O declínio relativo dos EUA e a ascensão econômica da China e da Índia e a retomada do protagonismo político da Rússia alteram os termos da correlação de forças mundial.

6. Na tentativa de relançar sua política hegemonista, os EUA declaram guerra comercial à China, ameaçam a Rússia, o Irã e todos os países que, pela lógica ianque, contrariam seus projetos imperialistas. Essa ação dos EUA lança mais incertezas na conjuntura mundial e

tornam distantes as perspectivas de retomada econômica no mundo.

7. A crise estrutural do capitalismo, a acirrada disputa pela hegemonia mundial e graves consequências políticas e sociais, como em outros momentos da história, criam o caldo de cultura para o crescimento das forças de extrema-direita e neofascistas. Dois exemplos  relevantes são os casos de Trump nos EUA, com o discurso de “América Primeiro”, e doprimeiro-ministro britânico, Boris Johnson, que considera que a saída da União Europeia (Brexit) é a solução para os problemas do Reino Unido.

8. Paralelamente, está em curso no mundo um acelerado processo de avanços tecnológicos – a chamada 4ª Revolução Industrial, espaço também para acirrada disputa pela hegemonia e para a ampliação da defasagem entre os poucos países na fronteira da ciência e inovação tecnológica, como a China, EUA e Alemanha, e os países da periferia.

9. Essas mudanças tecnológicas impactam fortemente o mercado de trabalho. A última assembleia geral da OIT, para ficar em um exemplo, dedicou grande parte de suas discussões para o futuro do trabalho diante dos avanços tecnológicos, substituição de profissões e incertezas sobre a garantia de emprego para os trabalhadores.

10. A CTB considera importante o movimento sindical entrar nesta discussão. A substituição do trabalho humano (trabalho vivo) por robôs e máquinas inteligentes (trabalho morto) coloca no topo da agenda a necessidade de os avanços da ciência e da tecnologia servirem para melhorar o bem-estar social e elevar a qualidade de vida da humanidade e não, como ocorre hoje, ser apropriado apenas por um punhado de privilegiados.

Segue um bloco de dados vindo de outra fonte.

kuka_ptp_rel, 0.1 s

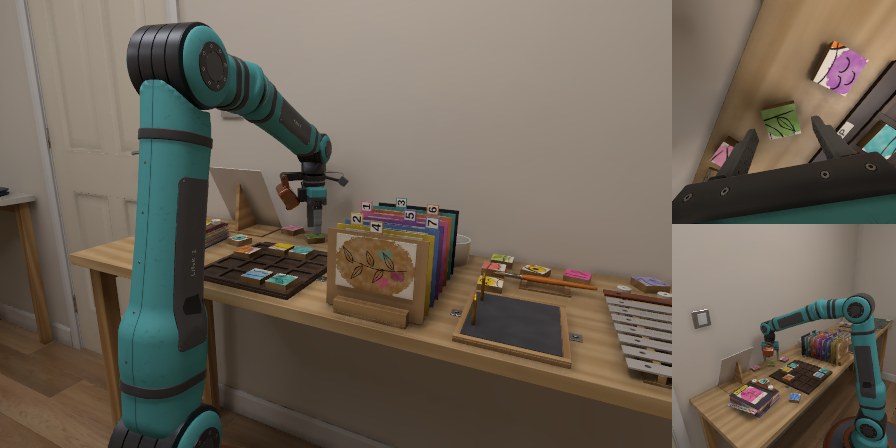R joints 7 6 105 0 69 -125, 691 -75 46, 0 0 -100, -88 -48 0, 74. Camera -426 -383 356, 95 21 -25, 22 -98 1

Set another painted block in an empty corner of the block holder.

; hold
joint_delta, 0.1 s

11. Refletindo esta realidade de crise mundial, a América Latina e o Caribe vêm ressurgir a tristemente famosa Doutrina Monroe, lançada em 1823 pelo presidente dos EUA, e que ficou sintetizada na frase “a América para os americanos”, no fundo o domínio americano em toda a região. A política de Trump obedece a esta lógica: desestabilizar e inviabilizar os governos progressistas da região e apoiar projetos conservadores e extremistas, como o de Bolsonaro no Brasil.

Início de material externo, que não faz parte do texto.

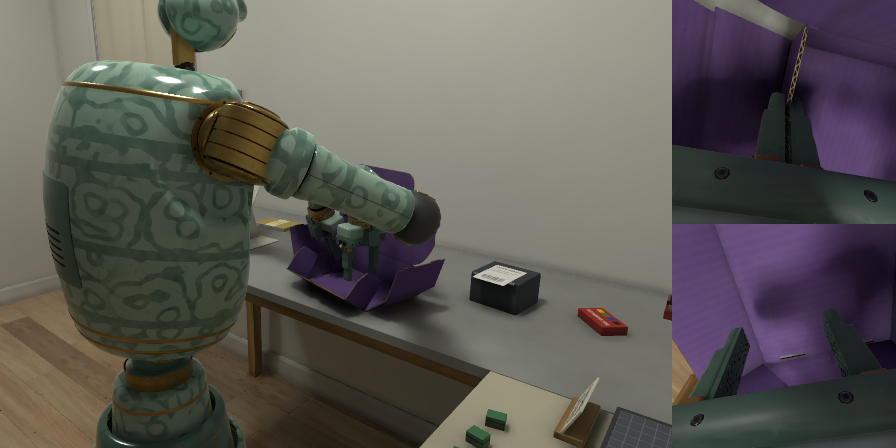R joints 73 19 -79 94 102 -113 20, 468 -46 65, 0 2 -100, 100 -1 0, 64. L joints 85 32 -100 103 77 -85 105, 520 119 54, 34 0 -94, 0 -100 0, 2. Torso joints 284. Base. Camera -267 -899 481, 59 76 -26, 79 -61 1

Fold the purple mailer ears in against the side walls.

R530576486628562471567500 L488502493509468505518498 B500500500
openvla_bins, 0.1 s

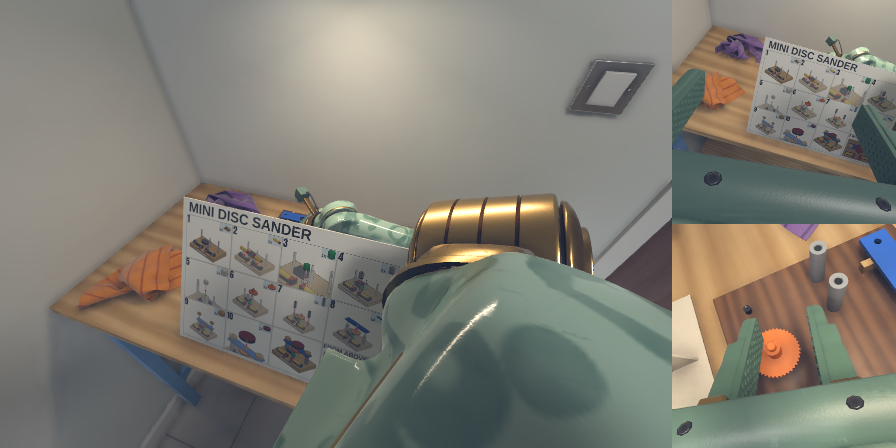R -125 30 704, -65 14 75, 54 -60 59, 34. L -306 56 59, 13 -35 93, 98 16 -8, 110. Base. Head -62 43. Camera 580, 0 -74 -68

12. Esta nova realidade do nosso Continente sucede um virtuoso início do século XXI, com governos progressistas como Chávez, Lula, Fernando Lugo, Tabaré Vasques, Nestor Kirchner, Evo Morales, Rafael Correa, Ortega, Funes, Michele Bachelet.

13. Hoje, nuestra America se vê às voltas com graves retrocessos políticos, econômicos e sociais. Neste último período, houve golpes no Paraguai, Honduras e Brasil, vitórias eleitorais da direita no Brasil, Argentina, Chile e El Salvador, os ataques à soberania e ameaça de intervenção militar na Venezuela, continuidade do bloqueio à Cuba e tentativas de desestabilização na Nicarágua.

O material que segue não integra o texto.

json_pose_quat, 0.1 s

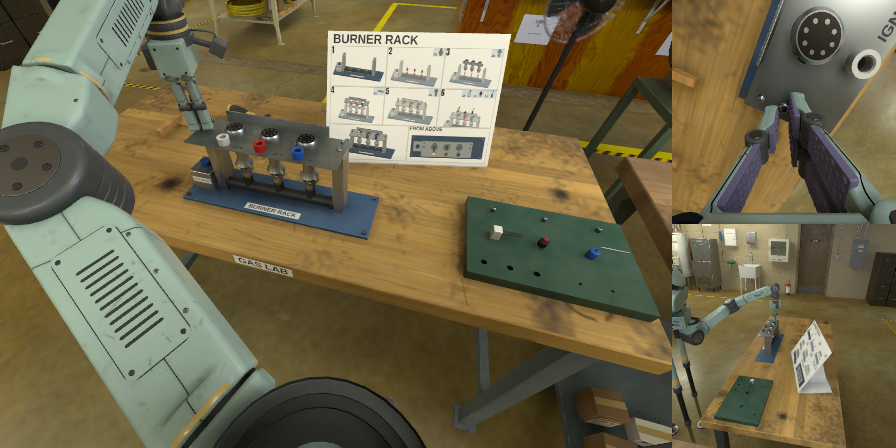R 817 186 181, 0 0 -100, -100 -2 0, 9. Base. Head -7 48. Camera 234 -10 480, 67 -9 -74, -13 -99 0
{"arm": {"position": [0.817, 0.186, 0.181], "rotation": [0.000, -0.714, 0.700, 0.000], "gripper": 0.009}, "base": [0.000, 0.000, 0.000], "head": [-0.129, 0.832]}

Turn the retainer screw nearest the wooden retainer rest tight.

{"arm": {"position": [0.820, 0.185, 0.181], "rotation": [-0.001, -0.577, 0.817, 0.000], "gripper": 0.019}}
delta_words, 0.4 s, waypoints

14. O ponto fora da curva foi a significativa vitória de Andrés Manuel López Obrador, presidente do México. Durante o mês de outubro, importantes eleições ocorrem na América do Sul, com possibilidade de vitória do candidato progressista na Argentina, no Uruguai e na Bolívia.

Simultaneamente, uma poderosa mobilização de massas coloca em xeque o governo de Lênin Moreno, no Equador, e abre possibilidades reais de retomada do ciclo progressista naquele país.

15. Além disso, cabe destacar que, apesar das vicissitudes da luta política, nunca esmoreceu em nossa região a luta pela democracia, pelos direitos dos trabalhadores, por justiça social, pela paz, pelo desenvolvimento, pela solidariedade e integração latino-americana e caribenha. Em uma expressão

– a luta pela soberania e autodeterminação das nações.

16. Na luta de resistência, cumpre assinalar o papel do movimento sindical classista, que tem na Federação Sindical Mundial sua melhor expressão, e os esforços de participação no BRICS sindical, nas atividades da OIT e nas atuações regionais nucleadas por articulações como o Encontro Sindical Nossa América, espaços políticos nos quais a CTB tem jogado papel protagonista.

CONJUNTURA NACIONAL

17. Depois da primavera do ciclo progressista com os governos de Lula e Dilma (2003 a 2016), o Brasil retroagiu para uma agenda ultraliberal, antidemocrática, antinacional e de acentuadoataque aos direitos sociais.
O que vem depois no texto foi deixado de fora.